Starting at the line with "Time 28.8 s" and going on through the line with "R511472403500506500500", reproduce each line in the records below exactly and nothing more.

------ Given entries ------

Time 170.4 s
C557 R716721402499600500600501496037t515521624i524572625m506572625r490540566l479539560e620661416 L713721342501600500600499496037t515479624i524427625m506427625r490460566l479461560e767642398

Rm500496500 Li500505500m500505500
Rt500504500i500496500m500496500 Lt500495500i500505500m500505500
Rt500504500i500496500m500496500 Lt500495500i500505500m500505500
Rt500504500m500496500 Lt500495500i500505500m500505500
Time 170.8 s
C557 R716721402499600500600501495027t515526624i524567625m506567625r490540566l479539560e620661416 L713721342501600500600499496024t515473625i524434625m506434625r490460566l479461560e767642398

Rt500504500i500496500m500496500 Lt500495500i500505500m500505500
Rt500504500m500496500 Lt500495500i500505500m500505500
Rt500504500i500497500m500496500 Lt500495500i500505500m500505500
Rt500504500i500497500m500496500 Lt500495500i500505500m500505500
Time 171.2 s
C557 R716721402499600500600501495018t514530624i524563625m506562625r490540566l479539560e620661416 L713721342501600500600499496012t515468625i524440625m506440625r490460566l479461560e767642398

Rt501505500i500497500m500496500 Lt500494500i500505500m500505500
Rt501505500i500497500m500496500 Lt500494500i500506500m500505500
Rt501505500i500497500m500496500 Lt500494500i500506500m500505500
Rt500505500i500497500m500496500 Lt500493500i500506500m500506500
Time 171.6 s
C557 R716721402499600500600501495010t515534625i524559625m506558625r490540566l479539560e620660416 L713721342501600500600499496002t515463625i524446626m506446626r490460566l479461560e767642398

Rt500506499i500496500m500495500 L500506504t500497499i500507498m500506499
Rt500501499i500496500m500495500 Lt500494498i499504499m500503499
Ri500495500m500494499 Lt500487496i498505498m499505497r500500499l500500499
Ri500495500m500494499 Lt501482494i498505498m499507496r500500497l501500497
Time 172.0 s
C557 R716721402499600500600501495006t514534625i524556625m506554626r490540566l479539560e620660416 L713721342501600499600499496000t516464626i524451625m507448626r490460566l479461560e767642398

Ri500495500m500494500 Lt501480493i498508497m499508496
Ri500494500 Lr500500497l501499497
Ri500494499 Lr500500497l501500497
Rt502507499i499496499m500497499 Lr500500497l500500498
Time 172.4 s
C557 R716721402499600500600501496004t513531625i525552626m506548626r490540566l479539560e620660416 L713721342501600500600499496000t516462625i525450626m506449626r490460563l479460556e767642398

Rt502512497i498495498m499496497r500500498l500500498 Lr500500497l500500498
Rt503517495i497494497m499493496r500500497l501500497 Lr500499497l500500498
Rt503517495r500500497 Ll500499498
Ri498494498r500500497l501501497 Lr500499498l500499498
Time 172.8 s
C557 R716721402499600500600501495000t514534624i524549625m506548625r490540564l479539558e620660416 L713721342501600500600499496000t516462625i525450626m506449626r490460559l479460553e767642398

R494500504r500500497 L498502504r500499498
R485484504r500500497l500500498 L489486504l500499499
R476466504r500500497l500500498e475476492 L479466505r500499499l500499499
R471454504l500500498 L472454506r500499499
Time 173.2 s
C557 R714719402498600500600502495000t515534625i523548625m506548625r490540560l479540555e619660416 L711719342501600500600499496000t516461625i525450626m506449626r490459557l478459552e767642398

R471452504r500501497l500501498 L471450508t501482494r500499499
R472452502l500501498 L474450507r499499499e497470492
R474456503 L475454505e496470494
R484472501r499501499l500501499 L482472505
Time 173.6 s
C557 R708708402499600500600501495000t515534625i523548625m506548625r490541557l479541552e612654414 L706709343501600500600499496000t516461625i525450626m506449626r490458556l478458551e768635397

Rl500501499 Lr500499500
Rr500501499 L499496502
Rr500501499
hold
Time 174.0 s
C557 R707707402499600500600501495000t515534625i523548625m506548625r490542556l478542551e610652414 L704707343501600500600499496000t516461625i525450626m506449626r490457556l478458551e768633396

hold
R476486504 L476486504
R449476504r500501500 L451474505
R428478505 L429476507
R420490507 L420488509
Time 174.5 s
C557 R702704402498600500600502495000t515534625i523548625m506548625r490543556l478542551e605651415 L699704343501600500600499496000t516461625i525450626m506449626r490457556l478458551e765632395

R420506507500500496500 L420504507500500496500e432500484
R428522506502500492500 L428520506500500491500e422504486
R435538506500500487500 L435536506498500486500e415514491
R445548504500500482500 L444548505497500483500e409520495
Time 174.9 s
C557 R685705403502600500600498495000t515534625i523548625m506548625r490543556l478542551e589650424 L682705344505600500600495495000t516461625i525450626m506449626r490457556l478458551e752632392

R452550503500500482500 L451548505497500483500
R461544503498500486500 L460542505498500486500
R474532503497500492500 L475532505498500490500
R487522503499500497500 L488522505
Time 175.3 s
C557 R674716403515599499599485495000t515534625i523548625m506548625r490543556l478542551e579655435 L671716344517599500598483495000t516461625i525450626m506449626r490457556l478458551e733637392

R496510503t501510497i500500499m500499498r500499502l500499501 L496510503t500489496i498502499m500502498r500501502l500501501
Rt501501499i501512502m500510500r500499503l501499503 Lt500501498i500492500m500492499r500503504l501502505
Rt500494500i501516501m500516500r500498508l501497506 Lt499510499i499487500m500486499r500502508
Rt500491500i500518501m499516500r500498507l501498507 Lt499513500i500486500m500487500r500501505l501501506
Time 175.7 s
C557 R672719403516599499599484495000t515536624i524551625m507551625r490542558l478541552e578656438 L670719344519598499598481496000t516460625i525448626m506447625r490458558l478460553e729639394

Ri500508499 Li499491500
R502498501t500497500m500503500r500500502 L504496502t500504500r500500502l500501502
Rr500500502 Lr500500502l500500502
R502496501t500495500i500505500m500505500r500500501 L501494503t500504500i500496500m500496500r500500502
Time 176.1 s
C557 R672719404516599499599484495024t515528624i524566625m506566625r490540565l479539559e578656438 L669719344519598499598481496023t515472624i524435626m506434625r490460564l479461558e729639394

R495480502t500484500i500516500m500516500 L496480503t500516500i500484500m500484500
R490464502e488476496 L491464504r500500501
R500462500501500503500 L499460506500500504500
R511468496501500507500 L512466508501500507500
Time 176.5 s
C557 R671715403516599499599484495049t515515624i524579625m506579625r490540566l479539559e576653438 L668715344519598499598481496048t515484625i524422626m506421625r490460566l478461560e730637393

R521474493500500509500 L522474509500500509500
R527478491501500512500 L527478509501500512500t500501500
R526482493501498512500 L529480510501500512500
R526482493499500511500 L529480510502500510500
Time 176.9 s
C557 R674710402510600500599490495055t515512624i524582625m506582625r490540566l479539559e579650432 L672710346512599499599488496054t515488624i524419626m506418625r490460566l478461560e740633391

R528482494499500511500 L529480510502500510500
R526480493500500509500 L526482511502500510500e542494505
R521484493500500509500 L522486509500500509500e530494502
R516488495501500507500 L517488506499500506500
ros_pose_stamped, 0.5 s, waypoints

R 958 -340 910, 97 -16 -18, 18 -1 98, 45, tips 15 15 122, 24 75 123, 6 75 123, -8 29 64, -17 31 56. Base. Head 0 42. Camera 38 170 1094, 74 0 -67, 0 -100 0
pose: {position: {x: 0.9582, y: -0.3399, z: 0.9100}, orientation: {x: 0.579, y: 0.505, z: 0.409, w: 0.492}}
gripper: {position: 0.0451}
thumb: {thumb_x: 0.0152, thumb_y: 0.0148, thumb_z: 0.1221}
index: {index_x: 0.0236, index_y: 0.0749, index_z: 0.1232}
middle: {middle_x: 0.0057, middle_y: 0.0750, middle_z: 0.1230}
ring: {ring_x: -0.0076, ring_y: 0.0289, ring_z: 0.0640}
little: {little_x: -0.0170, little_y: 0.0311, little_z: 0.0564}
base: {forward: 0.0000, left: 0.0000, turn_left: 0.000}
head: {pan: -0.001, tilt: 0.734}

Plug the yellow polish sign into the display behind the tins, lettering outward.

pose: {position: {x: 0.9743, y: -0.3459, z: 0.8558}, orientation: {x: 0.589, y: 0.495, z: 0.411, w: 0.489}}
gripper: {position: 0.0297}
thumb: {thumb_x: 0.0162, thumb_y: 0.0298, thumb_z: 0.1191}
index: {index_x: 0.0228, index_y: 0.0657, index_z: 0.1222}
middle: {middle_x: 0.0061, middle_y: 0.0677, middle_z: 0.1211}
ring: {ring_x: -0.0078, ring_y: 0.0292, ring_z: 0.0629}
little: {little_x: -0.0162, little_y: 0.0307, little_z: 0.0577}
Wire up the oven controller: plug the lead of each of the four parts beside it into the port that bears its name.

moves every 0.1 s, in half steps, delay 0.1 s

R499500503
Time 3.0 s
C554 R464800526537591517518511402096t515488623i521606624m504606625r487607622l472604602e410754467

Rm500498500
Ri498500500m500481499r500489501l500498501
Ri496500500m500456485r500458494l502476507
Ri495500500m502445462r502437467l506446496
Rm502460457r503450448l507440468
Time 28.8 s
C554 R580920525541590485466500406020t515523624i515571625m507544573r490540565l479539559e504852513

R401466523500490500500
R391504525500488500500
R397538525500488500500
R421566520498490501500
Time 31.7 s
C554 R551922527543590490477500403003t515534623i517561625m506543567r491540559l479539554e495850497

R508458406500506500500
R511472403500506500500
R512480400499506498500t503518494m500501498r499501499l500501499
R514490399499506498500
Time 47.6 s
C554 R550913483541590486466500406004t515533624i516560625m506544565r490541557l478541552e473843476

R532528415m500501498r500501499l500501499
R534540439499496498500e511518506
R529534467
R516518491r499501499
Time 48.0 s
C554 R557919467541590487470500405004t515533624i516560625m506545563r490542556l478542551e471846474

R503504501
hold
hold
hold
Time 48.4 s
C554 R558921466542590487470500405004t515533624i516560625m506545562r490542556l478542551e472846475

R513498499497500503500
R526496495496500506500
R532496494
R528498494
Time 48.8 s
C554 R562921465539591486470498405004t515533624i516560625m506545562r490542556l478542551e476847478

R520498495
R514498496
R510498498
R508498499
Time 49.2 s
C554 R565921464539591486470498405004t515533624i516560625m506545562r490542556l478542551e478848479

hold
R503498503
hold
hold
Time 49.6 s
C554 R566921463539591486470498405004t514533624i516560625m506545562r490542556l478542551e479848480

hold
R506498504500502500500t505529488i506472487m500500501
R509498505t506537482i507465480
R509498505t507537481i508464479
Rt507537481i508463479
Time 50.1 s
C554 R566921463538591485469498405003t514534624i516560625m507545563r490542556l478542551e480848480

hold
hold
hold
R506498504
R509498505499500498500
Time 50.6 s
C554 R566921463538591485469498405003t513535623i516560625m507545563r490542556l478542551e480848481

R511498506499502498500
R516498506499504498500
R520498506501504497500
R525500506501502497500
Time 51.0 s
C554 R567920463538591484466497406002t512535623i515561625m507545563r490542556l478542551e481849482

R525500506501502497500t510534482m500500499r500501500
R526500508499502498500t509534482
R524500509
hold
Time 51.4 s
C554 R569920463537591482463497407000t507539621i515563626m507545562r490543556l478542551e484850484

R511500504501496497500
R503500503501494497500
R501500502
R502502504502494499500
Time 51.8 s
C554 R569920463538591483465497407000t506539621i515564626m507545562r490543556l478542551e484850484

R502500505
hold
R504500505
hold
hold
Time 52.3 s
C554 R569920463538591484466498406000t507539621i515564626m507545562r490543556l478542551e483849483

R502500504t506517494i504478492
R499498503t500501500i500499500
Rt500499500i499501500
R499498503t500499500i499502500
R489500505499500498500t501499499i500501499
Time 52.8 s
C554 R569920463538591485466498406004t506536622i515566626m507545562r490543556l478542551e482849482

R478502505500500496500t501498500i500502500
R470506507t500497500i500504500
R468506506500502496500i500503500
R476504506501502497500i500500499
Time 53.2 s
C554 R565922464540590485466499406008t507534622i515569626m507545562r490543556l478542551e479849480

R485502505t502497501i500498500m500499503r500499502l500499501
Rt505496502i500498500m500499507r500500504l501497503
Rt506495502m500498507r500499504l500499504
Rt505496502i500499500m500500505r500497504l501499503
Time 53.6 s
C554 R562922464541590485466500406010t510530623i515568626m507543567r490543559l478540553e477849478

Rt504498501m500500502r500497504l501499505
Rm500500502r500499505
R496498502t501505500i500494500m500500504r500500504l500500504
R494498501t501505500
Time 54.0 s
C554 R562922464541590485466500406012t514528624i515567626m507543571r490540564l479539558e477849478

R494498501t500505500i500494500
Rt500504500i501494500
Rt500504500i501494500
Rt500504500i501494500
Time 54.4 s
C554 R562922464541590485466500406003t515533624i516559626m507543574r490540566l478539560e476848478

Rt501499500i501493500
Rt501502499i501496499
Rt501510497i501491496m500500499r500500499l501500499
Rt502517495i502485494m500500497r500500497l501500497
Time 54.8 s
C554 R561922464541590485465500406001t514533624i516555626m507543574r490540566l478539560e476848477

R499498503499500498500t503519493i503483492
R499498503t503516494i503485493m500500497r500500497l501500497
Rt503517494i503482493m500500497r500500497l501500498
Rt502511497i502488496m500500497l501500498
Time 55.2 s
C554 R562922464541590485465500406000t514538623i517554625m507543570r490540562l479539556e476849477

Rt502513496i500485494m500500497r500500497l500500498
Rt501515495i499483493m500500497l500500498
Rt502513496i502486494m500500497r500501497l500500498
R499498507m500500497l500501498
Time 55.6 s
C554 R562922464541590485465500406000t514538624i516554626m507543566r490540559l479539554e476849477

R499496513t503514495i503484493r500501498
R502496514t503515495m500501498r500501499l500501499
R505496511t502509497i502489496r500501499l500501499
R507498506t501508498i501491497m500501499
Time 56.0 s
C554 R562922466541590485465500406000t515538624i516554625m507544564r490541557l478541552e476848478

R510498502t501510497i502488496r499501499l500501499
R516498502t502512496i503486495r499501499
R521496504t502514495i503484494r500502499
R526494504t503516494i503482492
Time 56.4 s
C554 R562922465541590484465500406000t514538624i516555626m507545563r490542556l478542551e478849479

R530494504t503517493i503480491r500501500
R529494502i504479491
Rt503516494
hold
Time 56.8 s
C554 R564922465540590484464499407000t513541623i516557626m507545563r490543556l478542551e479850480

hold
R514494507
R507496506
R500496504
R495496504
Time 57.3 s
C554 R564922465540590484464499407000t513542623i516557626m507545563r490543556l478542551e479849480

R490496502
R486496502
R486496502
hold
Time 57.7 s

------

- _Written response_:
Time 28.8 s
C554 R580920525541590485466500406020t515523624i515571625m507544573r490540565l479539559e504852513

R401466523500490500500
R391504525500488500500
R397538525500488500500
R421566520498490501500
Time 31.7 s
C554 R551922527543590490477500403003t515534623i517561625m506543567r491540559l479539554e495850497

R508458406500506500500
R511472403500506500500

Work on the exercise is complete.